Friedl Dicker was a prolific and multi-talented artist, producing work in theatre, architecture, textiles, graphic design, drawing, painting and sculpture; in 1926, in Vienna, she founded Atelier Singer-Dicker with a classmate Franz Singer. In 1934 she was arrested by the Gestapo for anti-Fascist activities and fled to Prague, where she taught art classes for Jewish refugees. In 1942, she was sent to the Theresienstadt Ghetto in 1942, where she secretly taught art to the children there, gifting them with the tools for the expression of their fears of the hunger, disease and death in their midst.
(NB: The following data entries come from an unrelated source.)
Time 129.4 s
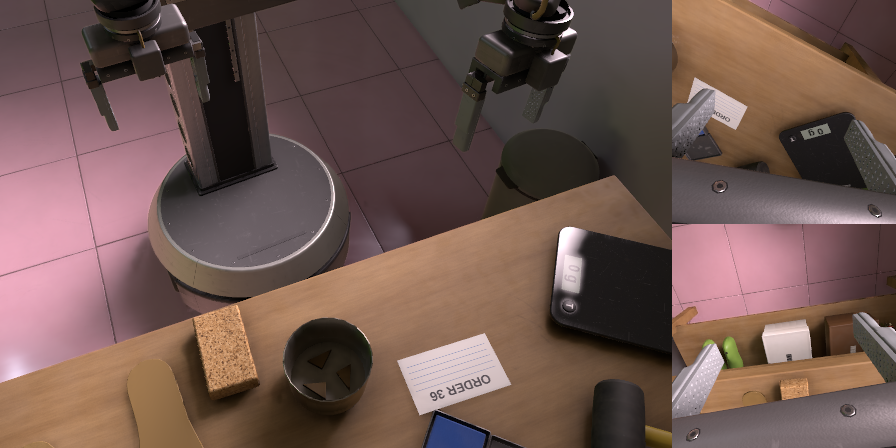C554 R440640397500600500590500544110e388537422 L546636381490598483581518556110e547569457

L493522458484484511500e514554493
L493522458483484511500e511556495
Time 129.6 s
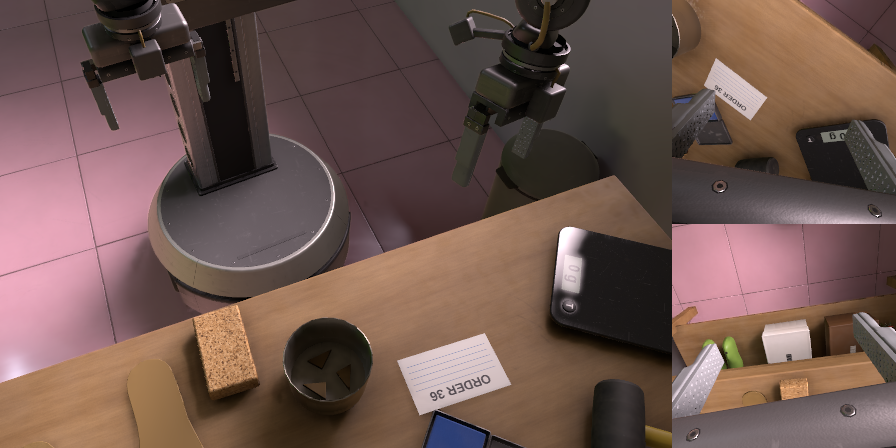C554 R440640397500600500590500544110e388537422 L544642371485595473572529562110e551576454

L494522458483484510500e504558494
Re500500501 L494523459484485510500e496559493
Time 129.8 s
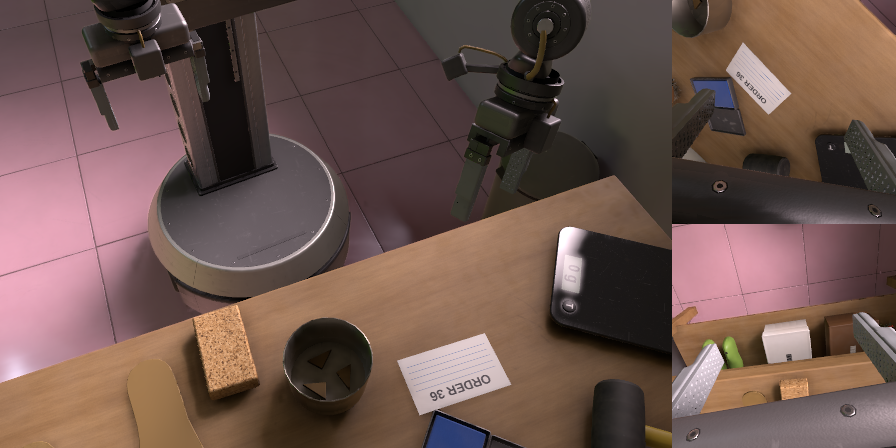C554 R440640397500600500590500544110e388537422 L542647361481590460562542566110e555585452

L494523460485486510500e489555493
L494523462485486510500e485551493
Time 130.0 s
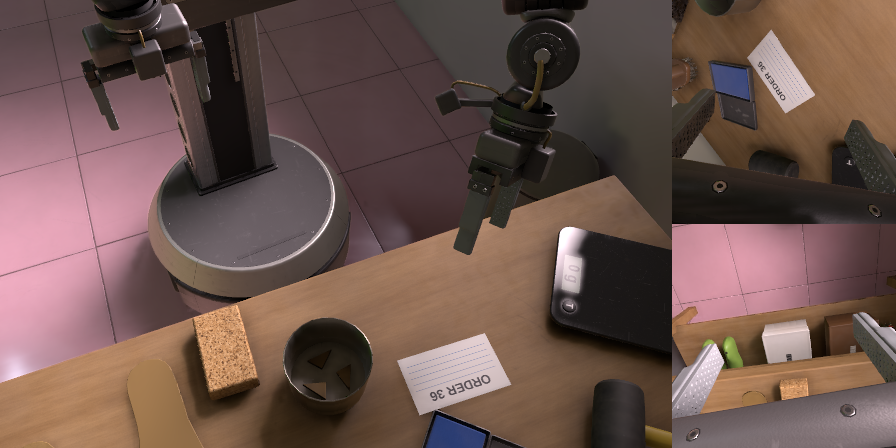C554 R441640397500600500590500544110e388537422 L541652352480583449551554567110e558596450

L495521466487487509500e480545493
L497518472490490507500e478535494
Dicker-Brandeis (she had married in 1936) and thirty of her students perished in the gas chambers of Auschwitz in 1944. Art, Music and Education as Strategies for Survival collects for the first time in one volume the children's art of Theresienstadt, unpublished work of Friedl Dicker-Brandeis, and historical photographs, as well as numerous essays of interest to historians, art educators/ therapists, and Holocaust scholars-providing an important new interdisciplinary approach to exploring the power of art to teach, express, commemorate, and-perhaps, most importantly-heal. Art, Music and Education as Strategies for Survival is published in cooperation with the Payne Gallery of Moravian College, Bethlehem, Pennsylvania.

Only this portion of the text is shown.